Naturally occurring radiation can cause a bit stored in memory to be altered, resulting in a soft error. ECC technology detects and corrects single-bit soft errors before they affect the system. Because the probability of such radiation induced errors increase linearly with the number of installed systems, ECC is an essential requirement in large cluster installations.

                        

Fermi supports Single-Error Correct Double-Error Detect (SECDED) ECC codes that correct any single bit error in hardware as the data is accessed. In addition, SECDED ECC ensures that all double bit errors and many multi-bit errors are also detected and reported so that the program can be re-run rather than being allowed to continue executing with bad data.

                        

Fermi’s register files, shared memories, L1 caches, L2 cache, and DRAM memory are ECC protected, making it not only the most powerful GPU for HPC applications, but also the most reliable. In addition, Fermi supports industry standards for checking of data during transmission from chip to chip. All NVIDIA GPUs include support for the PCI Express standard for CRC check with retry at the data link layer. Fermi also supports the similar GDDR5 standard for CRC check with retry (aka “EDC”) during transmission of data across the memory bus.

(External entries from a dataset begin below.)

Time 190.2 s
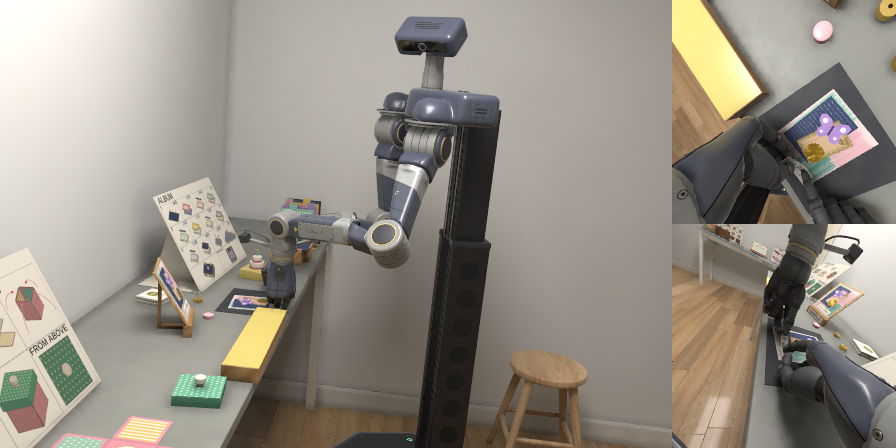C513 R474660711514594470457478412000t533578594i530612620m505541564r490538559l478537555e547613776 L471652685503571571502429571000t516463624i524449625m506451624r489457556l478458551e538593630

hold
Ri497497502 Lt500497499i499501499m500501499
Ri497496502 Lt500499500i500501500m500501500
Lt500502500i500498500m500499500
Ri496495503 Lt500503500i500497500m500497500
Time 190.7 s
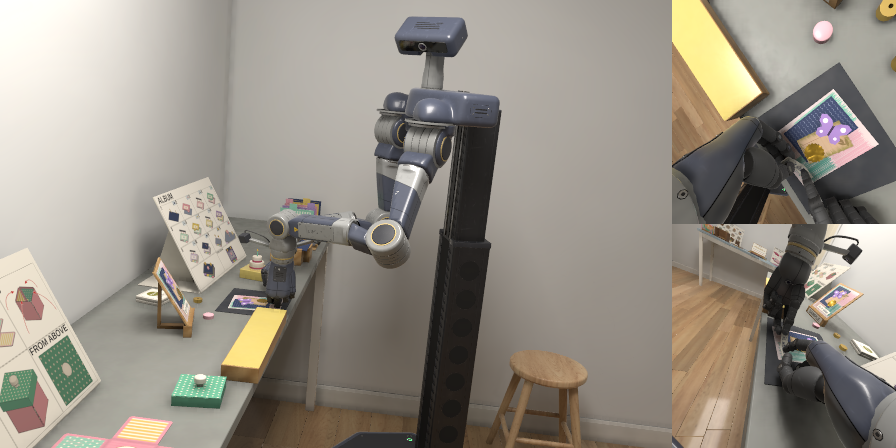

There’s always a price to pay for ECC, even when implemented in hardware — and especially when ECC is implemented as extensively as it is throughout Fermi chips. NVIDIA estimates that performance will suffer by 5% to 20%, depending on the application. For critical programs requiring absolute accuracy, that amount of overhead is of no concern. It’s certainly much better than the overhead imposed by existing work-arounds.  

Software

How do I use ‘modules’ on Keeneland?

For KIDS, see:  http://keeneland.gatech.edu/software/tools.

For KFS, see:  https://www.xsede.org/gatech-keeneland#computing.

Is it possible to add software to Keeneland?

We currently license the PGI, Intel, and GNU compilers; the Allinea DDT debugger; and a few applications, like AMBER.  Users can request additional licenses.  However, the Keeneland Project has limited funds for software licenses.  We will have to evaluate how much usage the software package will have and balance the cost with our limited funds.

How do I use MVAPICH for MPI rather than OpenMPI?

Issue the following command:  module swap openmpi mvapich2.  

The above makes the mvapich environment available.  After that, rebuild your code, using the correct flags, and pointing to the appropriate headers and libraries.  Finally, run using mpiexec or mpiexec.mpirun_rsh as opposed to mpirun.

How do I use MVAPICH’s CUDA support?

Set the MV2_USE_CUDA environment variable to 1 when running your program.  For instance, you could issue your mpirun command as something like:

    MV2_USE_CUDA=1 mpirun $PWD/exe

The mpirun (or equivalent) command for some MPI implementations also allows defining and propagating environment variables to all processes in the program.  See the man page of the mpirun command for the MPI implementation you use for details.

This can also be done programmatically using putenv() from within the program’s code.  However, if the environment variable is set programmatically it must be done before the call to MPI_init().

What OpenACC compilers are available?

Currently, we have a current version PGI.  We are developing a research compiler designed to give the end user more control over the process.